The second explanation is that a shared pool of resource exists for faces and that the proportion of resource allocated to each face is influenced by the displayed facial expressions with the allocation being biased by attention. Threat-related stimuli, including angry and fearful faces, are known to be attentionally prioritized (Eimer & Kiss, 2007; Mogg & Bradley, 1999). This attentional priority during early perceptual processes can exert facilitation at encoding, as stimuli that receive a greater portion of attentional resource are encoded with higher precision (Bays & Husain, 2008). Faces with negative expressions are prioritized in the distribution of attentional resource and thus would be encoded into VWM with higher accuracy. This being the case, VWM performance should be impaired for faces with non-negative expressions when they coincide with an angry or a fearful face as only low priority would be given to them.

Previous research has limitations in testing whether the enhanced VWM performance for negative faces is due to having a separable memory store or facilitation occurring during perceptual encoding. Including Jackson et al.’s (2009) study, in which the set size was manipulated to calculate the estimated capacities for emotional and neutral faces, studies often presented a number of faces with an identical emotional expression during encoding but did not present emotional and neutral faces together within a single display (Jackson et al., 2014; Sessa et al., 2011). The logic behind presenting an emotionally homogeneous display was to prevent memory impairment for neutral faces resulting from attentionally prioritizing emotional faces. However, to examine if the allocation of attentional resource is affected by the displayed facial expressions and if this differential allocation leads to different patterns of VWM performance across facial expressions, it is necessary to have an additional encoding display in which the expressions are heterogeneous. By comparing VWM performance for faces encoded in emotionally homogeneous and heterogeneous displays, it is possible to observe how memory for faces with a particular facial expression may change depending on the coinciding expressions and their allotted attentional resource. If the distribution of attentional resource plays a critical role in VWM enhancement, the asymmetric allocation of limited resource would result in a memory trade-off between items that are prioritized and those that are not when the displayed items are heterogeneous rather than homogeneous (Jiang, Remington, Asaad, Lee, & Mikkalson, 2016). On this basis, if negative expressions receive a greater portion of attentional resource during perceptual encoding, only memory for faces with negative expressions would increase when they are presented with neutral faces compared to when they are presented with other negative faces. Memory for neutral faces, in contrast, would decrease when they are presented with negative faces compared with when presented with other neutral faces, as limited resource is biased towards negative expressions.

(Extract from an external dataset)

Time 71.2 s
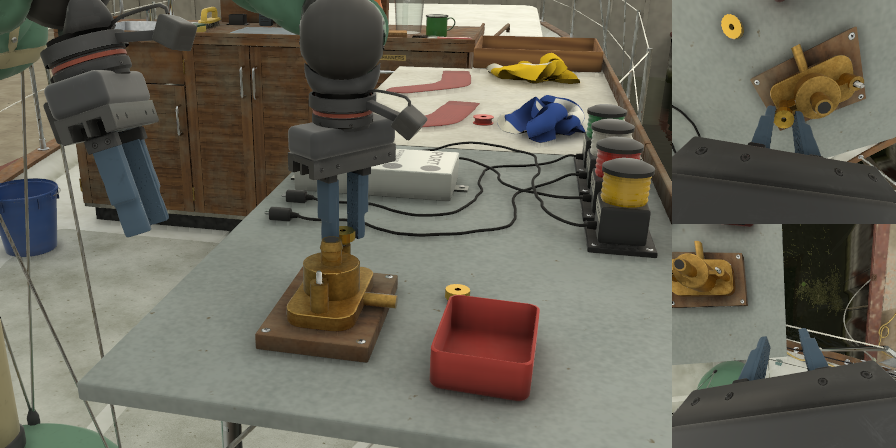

The other explanation for the enhanced VWM for negative faces was that separate memory stores exist across facial expressions. Cohen et al. (2014) claimed that, when faces and scenes are encoded together, not just the memory performance for faces should increase in the heterogeneous than in the homogeneous encoding display, but the performance for scenes should also increase as faces and scenes each have distinguishable neural representations in the ventral visual stream (i.e., the fusiform face area and parahippocampal place area, respectively). Thus, when fewer items from two different categories are encoded into VWM, they should induce less interference and thus VWM performance for both stimulus categories should increase. Likewise, if different emotional faces are stored in parallel stores with each facial expression instigating discrete neural pathways in the brain, less interference should take place in the emotionally heterogeneous encoding display, and thus, memory for both negative and neutral faces should increase. The larger storage capacity for negative expressions can be explained by the neural pathway that is instigated by the amygdala, which increases activation in the fusiform gyrus (Vuilleumier & Pourtois, 2007).

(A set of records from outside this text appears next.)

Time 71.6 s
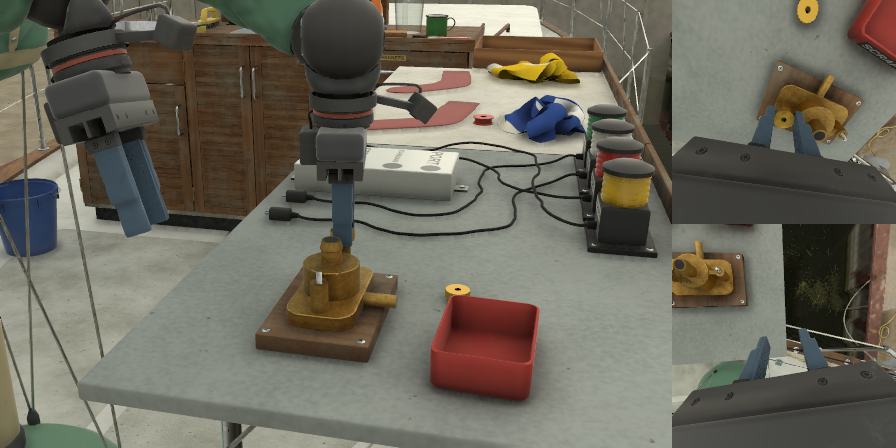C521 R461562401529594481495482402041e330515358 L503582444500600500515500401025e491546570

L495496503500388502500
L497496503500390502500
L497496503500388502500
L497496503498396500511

In contrast to negative faces, previous studies, which measured the capacity for positive faces, reported that it did not differ significantly from that for neutral faces (Jackson et al., 2014; Jackson et al., 2009). Moreover, facial expression modulating the activation in the fusiform gyrus has been primarily reported for fearful expressions (Morris et al., 1998; Vuilleumier et al., 2001; Vuilleumier, Armony, Driver, & Dolan, 2003) but less so for happy expressions (Breiter et al., 1996). Thus, it was less likely for positive expressions to elicit a separate pathway from the amygdala to induce greater activation in the fusiform gyrus. In terms of attentional priority, negative faces, but not positive faces, are known to elicit attentional capture even when they are task-irrelevant (Eimer & Kiss, 2007), although inconsistency exists (Becker, Anderson, Mortensen, Neufeld, & Neel, 2011; Hunt, Cooper, Hungr, & Kingstone, 2007). Consequently, for positive faces that were given irrelevantly to the task goal, it was expected that when the encoding display heterogeneity was manipulated, VWM for happy faces would not significantly differ between the homogeneous and heterogeneous encoding displays.

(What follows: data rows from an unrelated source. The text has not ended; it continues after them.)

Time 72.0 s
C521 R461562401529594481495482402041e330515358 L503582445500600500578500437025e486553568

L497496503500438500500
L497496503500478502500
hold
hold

VWM for face identity was tested with a standard change detection task in which the encoding display was separated from the test display by a brief temporal gap (Phillips, 1974; Rensink, 2002). The test display in this study contained four images, and it was either the same as the encoding display or changed in one image selected as a probe. Participants were asked to report if a change was made to the probe while encoding the entire display set as any of the images could be selected with equal probabilities. As in Cohen et al. (2014), the number of images was fixed as four but the emotional heterogeneity of the encoding display systematically varied.

Experiment 1

To examine the mental mechanisms that implement VWM enhancement for negative expressions, the emotional heterogeneity of the encoding display was manipulated with the use of fearful faces as representative of negative expressions. By comparing VWM performance of faces that were either encoded in emotionally homogeneous or heterogeneous displays, Experiment 1 aimed to observe how memory for faces with fearful expressions changes depending on their coinciding expressions. If facial expressions critically affect the amount of attentional resource allocated to each encoding item, then memory for fearful faces would increase in the heterogeneous compared to the homogeneous display, as more attentional resource is allotted to fearful faces when they are presented with neutral faces than when limited attentional resource is analogously shared by four fearful faces. Memory for neutral faces would decrease in the heterogeneous compared to in the homogeneous display, as the limited resource is depleted by fearful faces. Thus, if attentional resource is asymmetrically allocated across different facial expressions, a memory trade-off would be evident. Alternatively, if discrete memory stores exist for fearful and neutral facial expressions, in light of Cohen et al.’s (2014) findings, it was expected memory enhancement not just for fearful faces but also for neutral faces would be observed in the heterogeneous compared to the homogeneous display, as less interference occurs with fewer items being encoded into each store.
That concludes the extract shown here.